Professor Heads Down Under to Study Mountaineering
FOR IMMEDIATE RELEASE/May 29, 1998
Contact: WPI Media Relations, 508-831-5616
WORCESTER, Mass. Peter H. Hansen of Worcester, Mass., an associate professor of history at WPI, has taken his fascination with mountain climbing Down Under. From now until mid-August, Hansen is serving as a visiting fellow at Australian National University's Humanities Research Centre in Canberra, the Australian capital near the southeastern coast, where he is continuing his research on the history of British mountaineering and participating in seminars on the topic "Home and Away: Journeys, Migrations and Diasporas."
The theme is central to Hansen's research on the historical and cultural aspects of mountain climbing. "Part of the attraction of climbing is that it happens in a cross-cultural context," he says. "It blurs the boundary of home and away for all participants."
Hansen focuses on mountaineering as it has been practiced by the British and other Westerners, especially the relationship of climbers to the local mountain guides or the Sherpas they hire. Navigating nationalistic and cultural differences has long been a part of mountain climbing, he says. "While climbers frequently travel to a mountain from elsewhere, they often feel that they represent their home country in their quest. Yet they need to form close bonds with the locals, who may view the endeavor quite differently."
During the 1800s, climbers from Britain, more than any other country, ventured into the Alps, partly for sport and partly as a show of British imperialism. "These men went to the Alps to demonstrate their manhood and virility during the period that England was becoming more urbanized," he says. "They wanted to prove that they could conquer a peak as individuals and to demonstrate Britain's power as a nation. The irony is that in order to climb these peaks they had to enter into partnership with other people and only succeeded as part of a collaboration."
Hansen is writing a book about the cultural history of mountaineering from 1786, the year Mont Blanc in France was first ascended, to 1953, when Edmund Hillary and his Sherpa partner, Tenzing Norgay, known as Tenzing, reached the summit of Mount Everest, Earth's highest point. Last year, Hansen served as a consultant to a BBC television program about the first Everest ascent. The program, which aired recently in the United States on the History Channel, may be rebroadcast in the future.
Hillary and Tenzing were the only ones who reached the top in their climbing party, which was primarily British and approached Everest through Nepal. The political aspects of the accomplishment, which came at a sensitive time in the wake of the presence of the British empire in India, made the story take on a life of its own, Hansen says. Britain, Nepal, India and New Zealand all sought to claim the achievement. Hillary, a native of New Zealand, part of the British Commonwealth, was knighted by the British. Tenzing, who died in 1986, had roots in Nepal and India and was celebrated as a national hero in those countries.
"They were on the same rope, and neither could have made it without the other," Hansen explains. Nevertheless, a controversy erupted over which man made it to the summit first. Later, both climbers attested it was Hillary. A similar controversy marred the 1786 Mont Blanc achievement.

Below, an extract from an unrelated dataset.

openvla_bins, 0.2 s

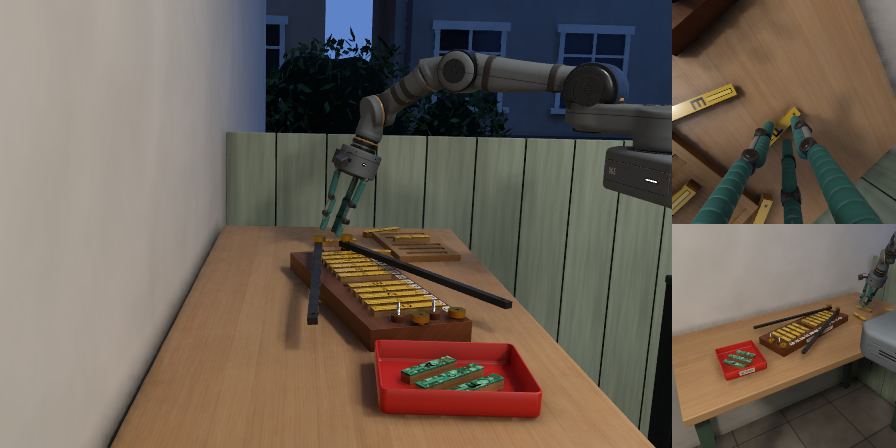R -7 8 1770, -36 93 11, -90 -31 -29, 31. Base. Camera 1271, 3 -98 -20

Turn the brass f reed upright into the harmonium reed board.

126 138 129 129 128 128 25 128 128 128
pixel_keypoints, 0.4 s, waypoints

Hansen earned a B.A. at Carleton College and an M.A. and Ph.D. at Harvard University and has been a faculty member since 1992. He teaches a course on the Industrial Revolution, survey courses on British history and Europe in the 20th century, and several advanced courses, and he directs the International Studies Program, an interdisciplinary major and minor program. He is a fellow of the Royal Historical Society, and a member of the American Historical Association and other professional organizations.
While he has been engrossed in mountaineering in a scholarly way for years - his doctoral dissertation at Harvard University was on British mountaineering - Hansen has only limited mountain climbing experience and professes no desire to climb Mount Everest. His wife and two young children will accompany him to Australia. A highlight of the experience will be a visit to Sir Edmund Hillary's native New Zealand. But an excursion to the Himalayas will have to wait. "Too steep!" he explains with a laugh.
WPI is an independent technological university founded in 1865. In 1997, U.S. News & World Report ranked WPI among the top 50 national universities in its Best Colleges Guide and 35th among the top national institutions in the magazine's Best College Values report.